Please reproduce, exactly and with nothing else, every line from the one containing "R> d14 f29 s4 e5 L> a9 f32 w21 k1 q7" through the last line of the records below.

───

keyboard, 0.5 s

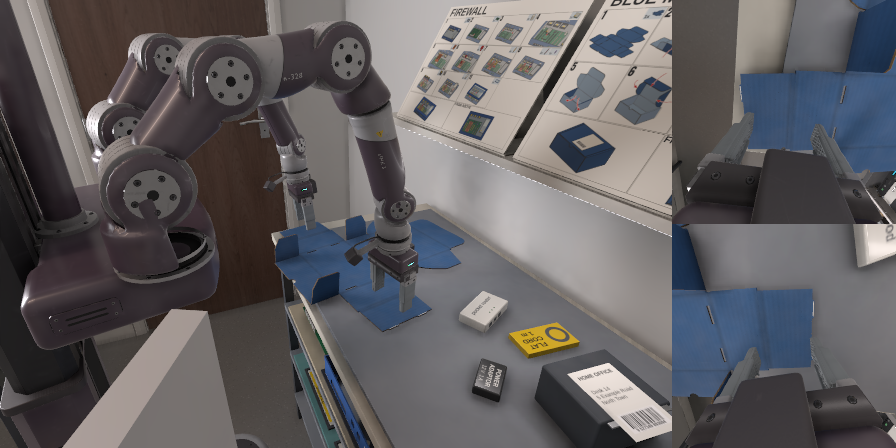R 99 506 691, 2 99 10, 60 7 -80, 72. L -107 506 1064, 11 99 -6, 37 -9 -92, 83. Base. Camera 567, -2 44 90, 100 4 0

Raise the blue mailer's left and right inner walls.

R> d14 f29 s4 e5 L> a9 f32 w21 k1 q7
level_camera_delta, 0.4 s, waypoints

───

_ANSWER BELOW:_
R> d14 f29 s4 e5 L> a9 f32 w21 k1 q7
level_camera_delta, 0.4 s, waypoints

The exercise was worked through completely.